Using Python Dulwich for read and write to git repositories

Python Dulwich provides direct read-write access to git repositories, in pure python. As such, it is seriously low-level, very hard to find good examples of how to work with it, and places a git repository at risk of corruption and destruction if you get it wrong.

The object store tutorial gives some hints on how to commit an object, and the repo tutorial gives some hints on how to add new files by using the "index". However, the object store tutorial basically replaces whatever file and directory structure that was in the repository with a single commit comprising a single file (the blob being committed), and the repo example adds a file to a pre-existing repository but requires that the example file be written out to disk in order to do so.

This tutorial therefore shows how to add a file to a repository without having to write it out to local storage, whilst also maintaining the existing hierarchy as represented by the current master. Here is the code:

        blob = Blob.from_string(text)
        bloblen = blob.raw_length()

        idx = repo.open_index()

        object_store = repo.object_store
        object_store.add_object(blob)

        idx[fname] = ((0, 0), (0, 0),
                      0, 0, 0100644, 0, 0, bloblen, str(blob.id), 0)

        tree_id = commit_tree(object_store, idx.iterblobs())

        commit = Commit()
        commit.tree = tree_id
        commit.author = commit.committer = author
        commit.commit_time = commit.author_time = int(time())
        tz = parse_timezone('+0000')[0]
        commit.commit_timezone = commit.author_timezone = tz
        commit.encoding = "UTF-8"
        commit.message = message
        try:
            commit.parents = [repo.refs['HEAD']]
        except KeyError:
            commit.parents = []

        object_store.add_object(commit)

        repo.refs['refs/heads/master'] = commit.id

        idx.write() # write out to local checkout

        return commit.id

This looks fairly straightforward - however there are a couple of things that need to be understood. The first is that this code critically depends on having a "non-bare" repository, such that they have what is called an "index" (see the .git/index file in any git repository). The "index" mirrors the file structure of what has been checked out into the working tree (i.e. everything that isn't in the .git directory).

Dulwich has a convenient function for reading the index file and creating a dictionary representing the file hierarchy, called open_index. The result acts like a dictionary, with the fully-qualified filename being the key and the file information, including owner, permissions, inode and crucially a repository blob id, being stored as the values.

The repo.stage function modifies the index, but it does so by trawling through a series of directories - in the working directory of the git repository. This may not be appropriate: for example, the above code is utilised in the context of a JSONRPC service for an online wiki, where the new page data is received over a network, not off of a local filestore. Thus it is inappropriate to store that data on-disk.
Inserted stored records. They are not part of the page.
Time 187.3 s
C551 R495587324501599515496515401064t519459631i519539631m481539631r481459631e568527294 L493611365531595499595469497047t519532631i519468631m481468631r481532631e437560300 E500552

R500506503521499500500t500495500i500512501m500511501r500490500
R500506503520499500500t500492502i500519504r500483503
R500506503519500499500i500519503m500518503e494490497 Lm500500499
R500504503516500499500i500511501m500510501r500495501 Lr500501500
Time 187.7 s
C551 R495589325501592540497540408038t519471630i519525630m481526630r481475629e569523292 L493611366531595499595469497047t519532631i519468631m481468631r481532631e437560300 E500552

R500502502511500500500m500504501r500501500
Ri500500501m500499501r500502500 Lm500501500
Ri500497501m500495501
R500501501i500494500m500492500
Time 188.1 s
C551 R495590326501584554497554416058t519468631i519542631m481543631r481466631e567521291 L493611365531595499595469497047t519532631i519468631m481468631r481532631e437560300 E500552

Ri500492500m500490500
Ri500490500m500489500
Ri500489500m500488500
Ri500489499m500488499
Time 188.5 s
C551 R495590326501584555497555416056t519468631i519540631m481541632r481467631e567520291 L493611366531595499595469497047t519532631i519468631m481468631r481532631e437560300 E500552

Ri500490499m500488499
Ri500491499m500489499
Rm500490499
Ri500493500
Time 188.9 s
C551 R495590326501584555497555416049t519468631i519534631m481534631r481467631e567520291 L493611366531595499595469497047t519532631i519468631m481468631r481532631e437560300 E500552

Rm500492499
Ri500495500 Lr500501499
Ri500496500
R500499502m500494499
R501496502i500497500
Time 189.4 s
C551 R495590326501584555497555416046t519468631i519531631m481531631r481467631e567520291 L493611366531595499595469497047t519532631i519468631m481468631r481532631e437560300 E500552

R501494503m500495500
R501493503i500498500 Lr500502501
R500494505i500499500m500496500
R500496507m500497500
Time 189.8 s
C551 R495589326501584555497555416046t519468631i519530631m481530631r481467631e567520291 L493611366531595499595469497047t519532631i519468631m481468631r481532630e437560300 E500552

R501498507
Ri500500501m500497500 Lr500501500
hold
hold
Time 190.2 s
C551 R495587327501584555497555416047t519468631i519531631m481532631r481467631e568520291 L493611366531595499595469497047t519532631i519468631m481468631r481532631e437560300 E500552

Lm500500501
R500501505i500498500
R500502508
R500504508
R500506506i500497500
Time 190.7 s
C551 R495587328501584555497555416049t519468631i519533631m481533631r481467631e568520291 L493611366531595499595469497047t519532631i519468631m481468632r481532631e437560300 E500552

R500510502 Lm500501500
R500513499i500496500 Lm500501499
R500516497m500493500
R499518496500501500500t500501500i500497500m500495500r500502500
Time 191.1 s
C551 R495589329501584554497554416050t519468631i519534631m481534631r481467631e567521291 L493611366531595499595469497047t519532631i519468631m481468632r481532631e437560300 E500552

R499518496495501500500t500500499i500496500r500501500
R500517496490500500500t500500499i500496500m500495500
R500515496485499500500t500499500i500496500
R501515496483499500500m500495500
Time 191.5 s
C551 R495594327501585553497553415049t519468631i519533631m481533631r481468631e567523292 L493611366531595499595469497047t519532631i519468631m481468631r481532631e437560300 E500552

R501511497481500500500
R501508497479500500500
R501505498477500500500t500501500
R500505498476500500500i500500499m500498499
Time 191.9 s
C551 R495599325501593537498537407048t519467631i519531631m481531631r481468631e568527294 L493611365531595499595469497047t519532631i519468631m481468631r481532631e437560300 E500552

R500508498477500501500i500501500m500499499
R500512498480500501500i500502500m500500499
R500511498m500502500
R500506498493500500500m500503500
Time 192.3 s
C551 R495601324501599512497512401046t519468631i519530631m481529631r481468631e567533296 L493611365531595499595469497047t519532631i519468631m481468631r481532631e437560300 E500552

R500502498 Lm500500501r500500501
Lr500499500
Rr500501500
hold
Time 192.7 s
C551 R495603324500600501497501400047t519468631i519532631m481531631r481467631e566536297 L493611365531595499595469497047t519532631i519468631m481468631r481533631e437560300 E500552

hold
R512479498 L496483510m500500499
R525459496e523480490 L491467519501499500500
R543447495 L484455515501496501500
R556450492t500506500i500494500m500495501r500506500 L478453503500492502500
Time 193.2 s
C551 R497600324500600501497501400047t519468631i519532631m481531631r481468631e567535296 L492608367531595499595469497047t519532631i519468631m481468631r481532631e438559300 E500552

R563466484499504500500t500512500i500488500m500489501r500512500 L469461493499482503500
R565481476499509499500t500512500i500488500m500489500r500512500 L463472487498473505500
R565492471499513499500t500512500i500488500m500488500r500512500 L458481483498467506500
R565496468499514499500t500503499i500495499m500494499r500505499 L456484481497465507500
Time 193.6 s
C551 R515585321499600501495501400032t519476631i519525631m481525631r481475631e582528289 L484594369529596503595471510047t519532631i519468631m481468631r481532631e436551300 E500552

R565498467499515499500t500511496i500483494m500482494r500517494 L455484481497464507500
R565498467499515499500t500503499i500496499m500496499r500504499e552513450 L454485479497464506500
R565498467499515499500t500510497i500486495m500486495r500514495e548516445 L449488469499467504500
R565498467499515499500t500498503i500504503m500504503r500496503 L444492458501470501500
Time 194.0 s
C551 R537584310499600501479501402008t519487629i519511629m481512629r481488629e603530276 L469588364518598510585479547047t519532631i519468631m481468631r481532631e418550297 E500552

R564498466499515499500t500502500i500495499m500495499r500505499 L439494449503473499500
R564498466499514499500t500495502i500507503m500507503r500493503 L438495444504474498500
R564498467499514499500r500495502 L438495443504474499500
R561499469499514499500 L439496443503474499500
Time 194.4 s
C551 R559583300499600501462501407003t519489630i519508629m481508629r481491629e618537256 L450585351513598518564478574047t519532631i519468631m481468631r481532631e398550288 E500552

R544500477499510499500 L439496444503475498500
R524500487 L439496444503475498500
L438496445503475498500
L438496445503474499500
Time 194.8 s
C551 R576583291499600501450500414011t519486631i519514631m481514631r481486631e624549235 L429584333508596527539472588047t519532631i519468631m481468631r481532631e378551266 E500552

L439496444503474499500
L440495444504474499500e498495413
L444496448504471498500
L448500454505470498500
Instead what is done is that a blob is created directly from the data, then, once the index has been read, the new blob is directly added to the dulwich Index object, with some fake values but crucially correct values for the important parameters such as the new blob's id, the data length and the file's mode.

The next critical insight is the use of the commit_tree function, which takes the dulwich Index object and creates a hierarchy of Tree objects, referencing the Blobs as well. Each commit in a git repository must contain a full hierarchy of the objects (Trees and Blobs) associated with that commit. Whilst this may be obvious to people familiar with the internals of git, it most definitely isn't obvious to the average developer.

The rest of the code is near-identical to that which is in the dulwich tutorial, with the exception of the line that sets up the commit parent. In the case of the dulwich tutorial, if the commit parent is not set, the consequences become very clear once the repository is viewed with another tool: all commits bar the one that has just been committed using the tutorial code are no longer visible! running "git fsck" will show every single prior commit as a "dangling commit". The commit parent is therefore a linked list, and it is essential that the "new list head" refers to the previous commit. If however this is the first commit, then obviously that list is empty - hence the reason for the try / except.

The only other thing worthwhile mentioning is that the blob has to be added to the object store manually (unlike with repo.stage). The reason for this is that repo.stage actually modifies (writes out) a new index, whereas the above code specifically does not do that.

Overall, then: this is a good way to add files to an existing git repository, without having to store the data on-disk as an intermediate step.